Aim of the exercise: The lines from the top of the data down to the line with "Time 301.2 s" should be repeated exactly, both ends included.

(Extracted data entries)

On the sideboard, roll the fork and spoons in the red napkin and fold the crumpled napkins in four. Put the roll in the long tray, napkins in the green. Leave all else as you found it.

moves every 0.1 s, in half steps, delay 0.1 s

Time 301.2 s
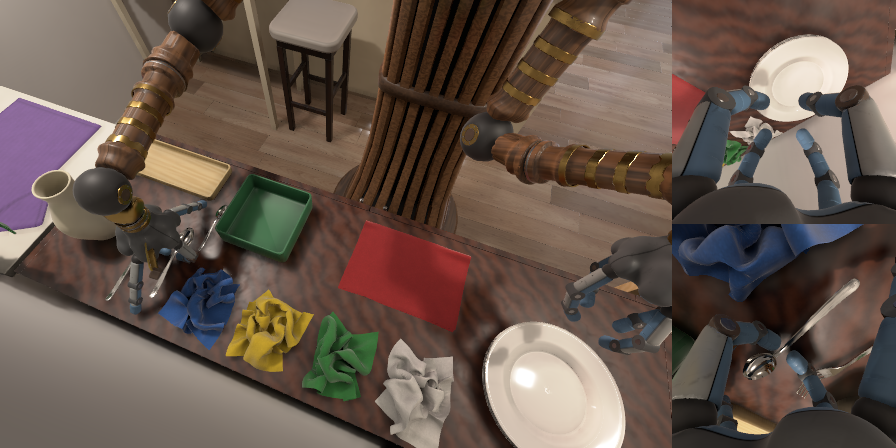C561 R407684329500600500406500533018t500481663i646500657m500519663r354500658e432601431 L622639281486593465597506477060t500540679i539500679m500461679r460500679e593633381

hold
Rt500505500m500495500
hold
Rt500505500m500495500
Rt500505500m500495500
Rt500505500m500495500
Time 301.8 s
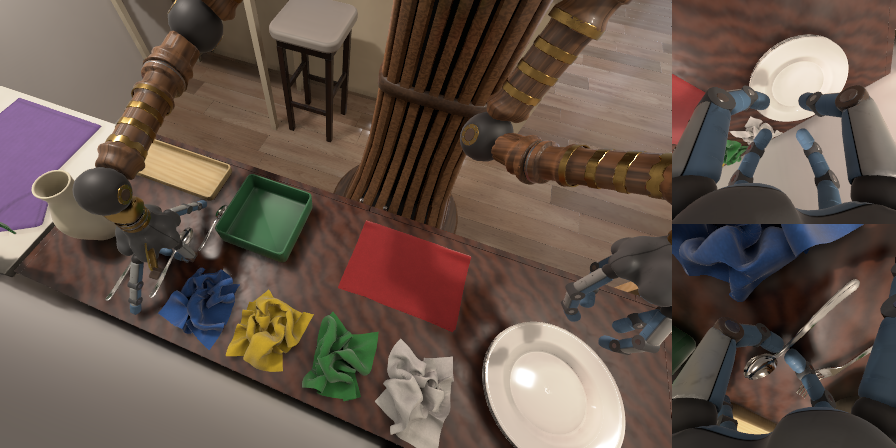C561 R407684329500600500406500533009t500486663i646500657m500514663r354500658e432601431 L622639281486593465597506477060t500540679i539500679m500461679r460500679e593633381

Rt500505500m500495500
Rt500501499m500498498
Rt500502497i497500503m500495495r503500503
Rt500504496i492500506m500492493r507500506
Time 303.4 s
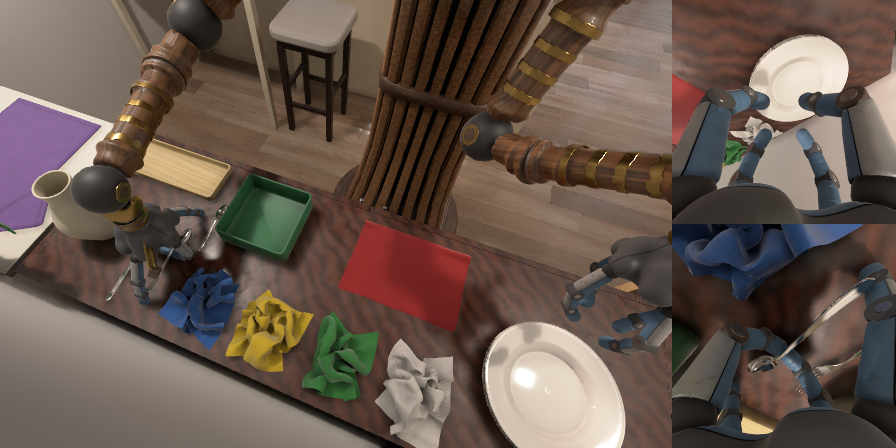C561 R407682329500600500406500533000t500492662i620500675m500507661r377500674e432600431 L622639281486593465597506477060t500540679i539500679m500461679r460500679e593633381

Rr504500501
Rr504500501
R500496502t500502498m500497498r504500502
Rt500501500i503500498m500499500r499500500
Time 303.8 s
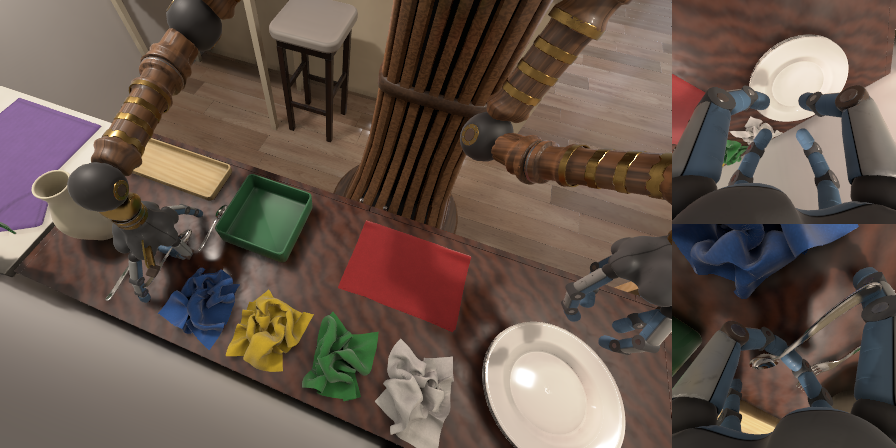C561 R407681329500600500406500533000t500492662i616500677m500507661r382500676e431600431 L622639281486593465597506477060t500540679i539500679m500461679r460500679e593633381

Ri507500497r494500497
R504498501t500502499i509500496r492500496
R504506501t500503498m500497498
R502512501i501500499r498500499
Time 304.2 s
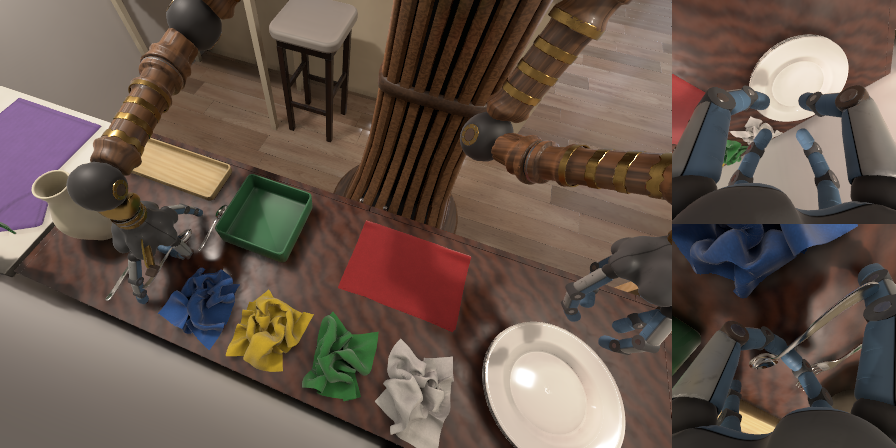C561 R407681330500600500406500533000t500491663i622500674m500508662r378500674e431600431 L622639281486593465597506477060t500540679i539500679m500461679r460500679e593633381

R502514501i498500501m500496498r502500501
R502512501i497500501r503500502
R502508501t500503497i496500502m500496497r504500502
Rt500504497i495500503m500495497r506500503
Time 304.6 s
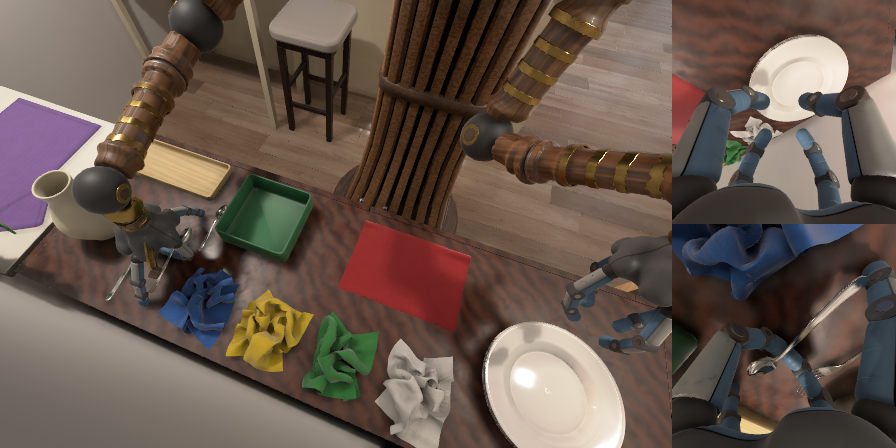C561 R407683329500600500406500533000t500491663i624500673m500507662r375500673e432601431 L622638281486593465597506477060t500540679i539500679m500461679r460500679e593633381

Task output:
On the sideboard, roll the fork and spoons in the red napkin and fold the crumpled napkins in four. Put the roll in the long tray, napkins in the green. Leave all else as you found it.

moves every 0.1 s, in half steps, delay 0.1 s

Time 301.2 s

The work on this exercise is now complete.